Abstract In this study, a remote caretaking system has been developed using the plantar pressure measurement feature. This system can be used by medical professionals for patients who require real-time telemonitoring of their gait patterns, activities, and postures. The system consists of a waist belt and accompanying instrumented shoes. The pair of shoes are embedded with tactile sensors, signal conditioning circuitry and Bluetooth communication. The waist belt consists of a Bluetooth module, an accelerometer, GPS module, micro-controller development board and a GPRS module. The complete system has the capability to obtain measurements of the plantar pressures, to detect a predefined posture or activity, calculate gait parameters, find locational information, and to detect falling accidents of the wearer. The system of waist belt and instrumented shoes poses Body Area Network (BAN) features, and establishes a small-scaled network that operates in the peripheral proximity of the human body, using Bluetooth communication. The data acquired by the waist belt is continuously transmitted via a GPRS link to a remote open-source Internet of Things (IOT) platform as data packets which consist of plantar pressure data, identified posture data, and GPS coordinates.
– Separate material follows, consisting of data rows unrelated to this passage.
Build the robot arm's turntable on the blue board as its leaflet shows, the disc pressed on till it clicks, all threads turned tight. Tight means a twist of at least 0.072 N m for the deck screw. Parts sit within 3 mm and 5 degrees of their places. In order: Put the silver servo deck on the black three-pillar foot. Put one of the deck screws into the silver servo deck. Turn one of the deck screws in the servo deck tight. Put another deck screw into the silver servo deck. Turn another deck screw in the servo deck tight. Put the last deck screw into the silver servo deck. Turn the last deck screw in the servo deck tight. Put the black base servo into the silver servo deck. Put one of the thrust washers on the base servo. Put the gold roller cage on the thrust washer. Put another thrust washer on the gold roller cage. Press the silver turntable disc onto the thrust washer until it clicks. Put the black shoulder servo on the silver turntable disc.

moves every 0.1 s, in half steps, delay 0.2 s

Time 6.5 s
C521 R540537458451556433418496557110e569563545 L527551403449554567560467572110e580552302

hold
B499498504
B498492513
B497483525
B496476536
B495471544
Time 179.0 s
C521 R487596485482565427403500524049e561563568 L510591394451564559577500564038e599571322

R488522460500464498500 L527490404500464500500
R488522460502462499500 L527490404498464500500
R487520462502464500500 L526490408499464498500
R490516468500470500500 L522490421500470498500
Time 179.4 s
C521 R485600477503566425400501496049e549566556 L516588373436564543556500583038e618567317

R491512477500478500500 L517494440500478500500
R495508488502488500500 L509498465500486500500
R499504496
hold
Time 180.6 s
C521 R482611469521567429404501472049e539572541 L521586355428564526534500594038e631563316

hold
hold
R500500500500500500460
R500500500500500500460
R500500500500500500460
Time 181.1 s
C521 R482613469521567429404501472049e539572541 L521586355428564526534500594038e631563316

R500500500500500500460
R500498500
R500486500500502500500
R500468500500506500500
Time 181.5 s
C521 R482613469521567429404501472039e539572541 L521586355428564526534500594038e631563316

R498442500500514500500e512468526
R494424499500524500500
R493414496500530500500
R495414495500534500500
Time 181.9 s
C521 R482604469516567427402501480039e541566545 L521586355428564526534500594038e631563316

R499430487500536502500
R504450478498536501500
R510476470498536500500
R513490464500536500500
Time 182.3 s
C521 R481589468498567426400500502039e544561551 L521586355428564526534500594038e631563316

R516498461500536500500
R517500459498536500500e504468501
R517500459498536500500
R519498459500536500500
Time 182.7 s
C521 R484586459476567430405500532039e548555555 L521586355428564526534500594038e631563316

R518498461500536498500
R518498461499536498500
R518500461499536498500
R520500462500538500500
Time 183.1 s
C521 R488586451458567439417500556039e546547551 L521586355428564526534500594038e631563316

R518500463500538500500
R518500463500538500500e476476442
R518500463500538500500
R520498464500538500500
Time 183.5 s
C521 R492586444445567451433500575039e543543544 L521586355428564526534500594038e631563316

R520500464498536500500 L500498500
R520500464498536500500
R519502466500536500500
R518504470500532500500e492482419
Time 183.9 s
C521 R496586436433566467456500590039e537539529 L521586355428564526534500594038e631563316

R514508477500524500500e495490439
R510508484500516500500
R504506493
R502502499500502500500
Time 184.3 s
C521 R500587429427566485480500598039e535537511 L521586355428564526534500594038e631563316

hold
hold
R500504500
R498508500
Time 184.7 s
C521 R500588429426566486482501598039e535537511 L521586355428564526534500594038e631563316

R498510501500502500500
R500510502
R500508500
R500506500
The telemonitoring process of the patient is enhanced by the IOT dashboard and the Android application in this system, whereby the real-time data of the posture or activity and locational information can be monitored. To improve convenience, an Android-based mobile application and a web based telemonitoring platform have been implemented, wherein the location, gait information, predefined posture or activity, and falling accidents of the patient can be monitored. Moreover, real-time data is stored in the IOT, where the data stored in the IOT is available for post-processing of medical research studies.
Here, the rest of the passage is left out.